Minister of Culture of Senegal
- In office 29 October 2012 – 6 July 2014
- Preceded by: Youssou N'Dour

Personal details
- Born: 18 October 1954 Dakar, French West Africa
- Died: 3 February 2021 (aged 66) Dakar, Senegal
- Party: APR

= Abdoul Aziz Mbaye =

Senegalese diplomat and politician (1954–2021)

Abdoul Aziz Mbaye (18 October 1954 – 3 February 2021) was a Senegalese politician and diplomat. He had formerly served as Chief of Staff for President Macky Sall. He was appointed Minister of Culture during a cabinet reshuffle on 29 October 2012, succeeding Youssou N'Dour.

==Biography==
Mbaye was the first Sub-Saharan African to join the mathematics and physics department of the French National Centre for Scientific Research in 1983. He attended Paris-Sud University, the Université libre de Bruxelles, and the Université catholique de Louvain. A career diplomat, he was a scientific civil servant for the European Commission's European Strategic Program on Research in Information Technology. In 1996, he was appointed advisor of the European Commission to South Africa and Head of the European Union delegation to the Pacific, based in Fiji.

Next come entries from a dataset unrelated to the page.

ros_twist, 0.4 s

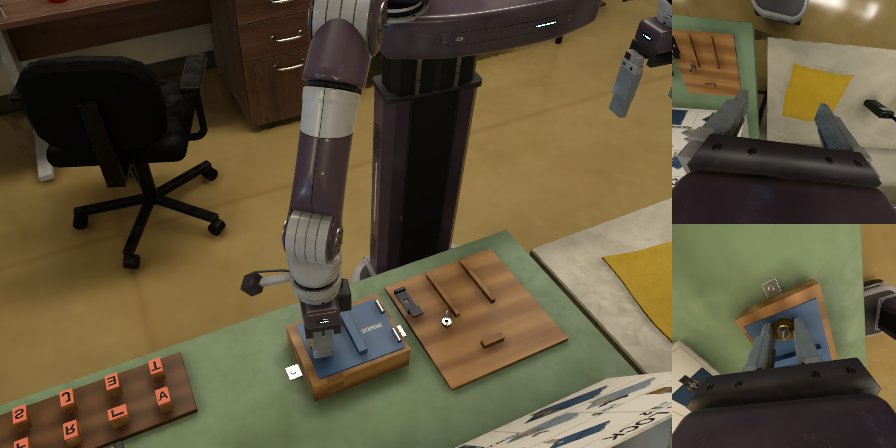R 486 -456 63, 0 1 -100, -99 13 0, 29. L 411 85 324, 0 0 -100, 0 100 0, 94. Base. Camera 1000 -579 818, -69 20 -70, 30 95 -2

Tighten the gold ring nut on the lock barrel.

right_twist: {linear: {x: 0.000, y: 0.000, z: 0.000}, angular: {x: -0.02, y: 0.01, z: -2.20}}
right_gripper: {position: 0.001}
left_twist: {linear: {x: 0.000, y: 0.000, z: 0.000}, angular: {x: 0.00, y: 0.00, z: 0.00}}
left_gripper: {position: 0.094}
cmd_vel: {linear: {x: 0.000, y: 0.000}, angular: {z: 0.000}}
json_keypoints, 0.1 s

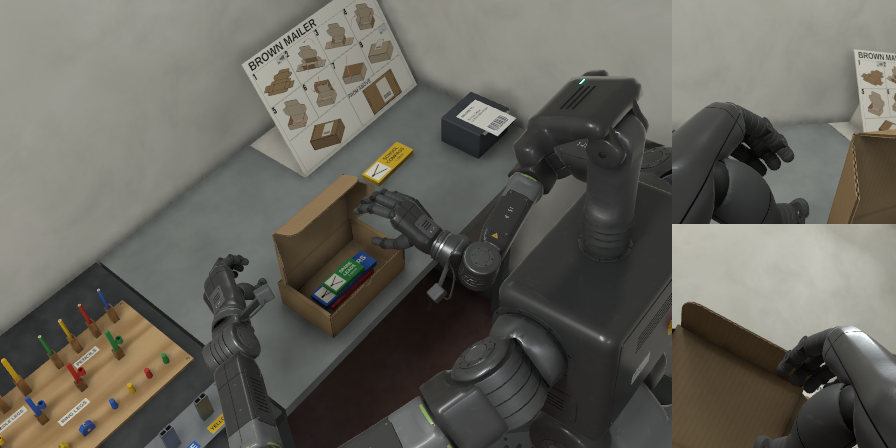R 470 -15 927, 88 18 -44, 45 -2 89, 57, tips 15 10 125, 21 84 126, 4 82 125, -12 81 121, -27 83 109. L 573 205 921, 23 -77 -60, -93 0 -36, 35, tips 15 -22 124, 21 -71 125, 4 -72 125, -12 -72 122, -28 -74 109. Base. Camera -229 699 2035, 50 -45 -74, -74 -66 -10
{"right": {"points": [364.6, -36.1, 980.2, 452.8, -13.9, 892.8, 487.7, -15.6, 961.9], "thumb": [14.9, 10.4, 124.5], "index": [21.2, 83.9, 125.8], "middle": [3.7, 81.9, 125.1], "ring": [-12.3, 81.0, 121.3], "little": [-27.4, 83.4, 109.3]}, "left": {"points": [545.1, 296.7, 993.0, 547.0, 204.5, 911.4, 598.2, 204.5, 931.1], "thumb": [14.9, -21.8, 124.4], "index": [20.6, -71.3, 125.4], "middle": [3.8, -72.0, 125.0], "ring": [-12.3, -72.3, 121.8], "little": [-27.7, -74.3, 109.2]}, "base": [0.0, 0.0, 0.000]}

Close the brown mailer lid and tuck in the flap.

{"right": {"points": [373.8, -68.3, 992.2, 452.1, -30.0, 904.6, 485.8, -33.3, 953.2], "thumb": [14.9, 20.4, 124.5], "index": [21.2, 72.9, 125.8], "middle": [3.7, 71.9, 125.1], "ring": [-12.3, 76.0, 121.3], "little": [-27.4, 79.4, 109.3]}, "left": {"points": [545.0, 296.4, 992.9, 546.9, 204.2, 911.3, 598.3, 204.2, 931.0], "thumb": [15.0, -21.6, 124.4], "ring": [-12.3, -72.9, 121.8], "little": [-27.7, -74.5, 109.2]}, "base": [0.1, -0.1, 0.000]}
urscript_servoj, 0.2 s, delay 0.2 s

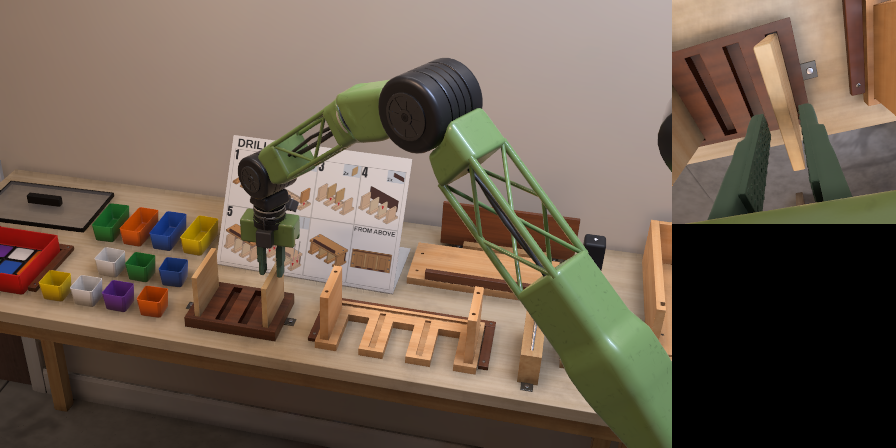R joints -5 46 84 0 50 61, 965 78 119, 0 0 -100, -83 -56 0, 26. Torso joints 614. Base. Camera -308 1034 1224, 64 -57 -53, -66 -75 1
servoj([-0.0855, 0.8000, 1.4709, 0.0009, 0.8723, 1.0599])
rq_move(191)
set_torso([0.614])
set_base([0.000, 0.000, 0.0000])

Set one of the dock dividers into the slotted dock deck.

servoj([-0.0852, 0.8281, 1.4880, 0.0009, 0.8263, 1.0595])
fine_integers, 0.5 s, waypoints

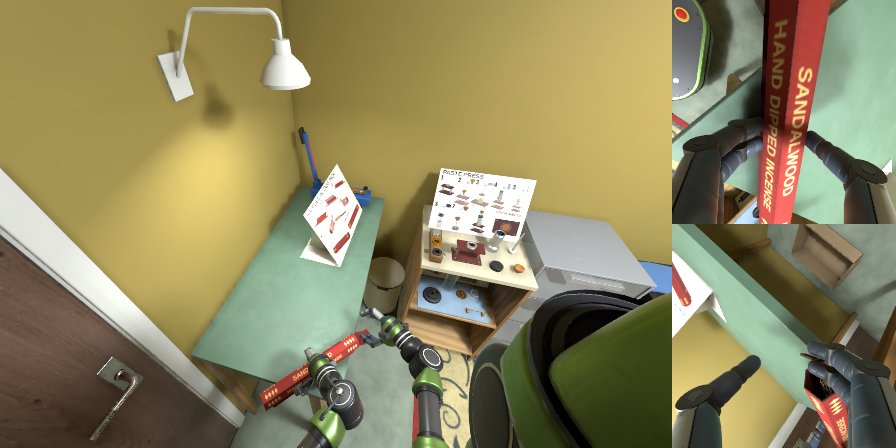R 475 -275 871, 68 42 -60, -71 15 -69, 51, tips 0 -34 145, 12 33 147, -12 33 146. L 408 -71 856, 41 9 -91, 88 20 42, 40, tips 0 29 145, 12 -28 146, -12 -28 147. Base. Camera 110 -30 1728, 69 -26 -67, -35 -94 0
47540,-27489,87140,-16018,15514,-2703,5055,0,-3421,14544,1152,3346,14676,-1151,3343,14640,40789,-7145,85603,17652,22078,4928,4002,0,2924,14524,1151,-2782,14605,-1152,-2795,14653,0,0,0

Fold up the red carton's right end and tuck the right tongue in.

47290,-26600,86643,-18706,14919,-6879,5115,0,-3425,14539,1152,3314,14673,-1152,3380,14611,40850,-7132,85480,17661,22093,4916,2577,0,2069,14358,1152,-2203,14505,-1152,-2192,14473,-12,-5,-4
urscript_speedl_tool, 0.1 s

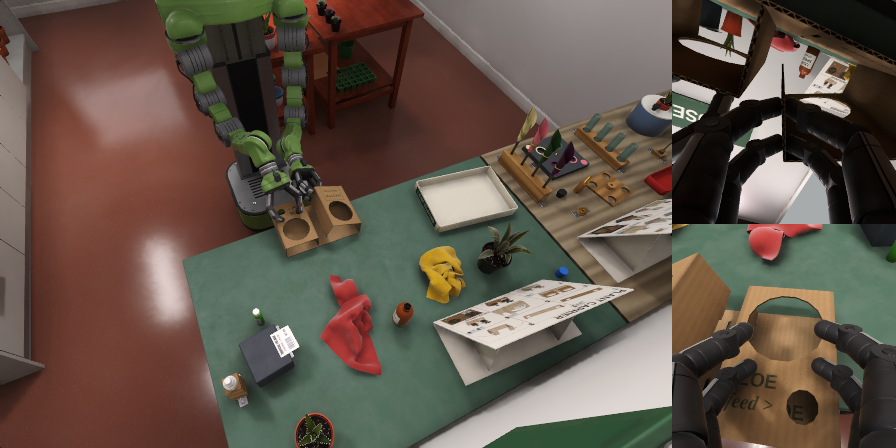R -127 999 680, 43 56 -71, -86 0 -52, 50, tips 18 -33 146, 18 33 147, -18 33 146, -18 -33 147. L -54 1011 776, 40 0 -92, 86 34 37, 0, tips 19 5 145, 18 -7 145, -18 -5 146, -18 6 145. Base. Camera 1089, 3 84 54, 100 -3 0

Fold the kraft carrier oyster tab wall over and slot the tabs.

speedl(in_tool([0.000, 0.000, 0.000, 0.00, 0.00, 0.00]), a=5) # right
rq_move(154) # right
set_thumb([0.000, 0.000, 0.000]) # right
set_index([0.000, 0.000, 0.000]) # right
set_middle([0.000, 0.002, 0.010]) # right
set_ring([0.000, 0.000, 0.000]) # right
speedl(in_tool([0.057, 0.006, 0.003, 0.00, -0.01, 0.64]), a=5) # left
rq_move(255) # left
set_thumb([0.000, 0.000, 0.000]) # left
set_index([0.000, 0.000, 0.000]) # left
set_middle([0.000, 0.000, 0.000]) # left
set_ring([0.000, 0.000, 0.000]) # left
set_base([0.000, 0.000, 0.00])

In 1991, Mbaye launched Dakar Science Biennale and was president of Youth Network For Development, a foundation created by Youssou N'Dour. He participated in the foundation of N'Dour's holding, Youssou Ndour Head Office.

Mbaye was a close friend of Macky Sall, and became Chief of Staff upon Sall's election in 2012. On 29 October 2012, Mbaye succeeded N'Dour as Minister of Culture. He was a founding member of the Alliance for the Republic, Senegal's ruling party since Sall's election.

Abdoul Aziz Mbaye died from COVID-19 on 3 February 2021, at the age of 66 during the COVID-19 pandemic in Senegal.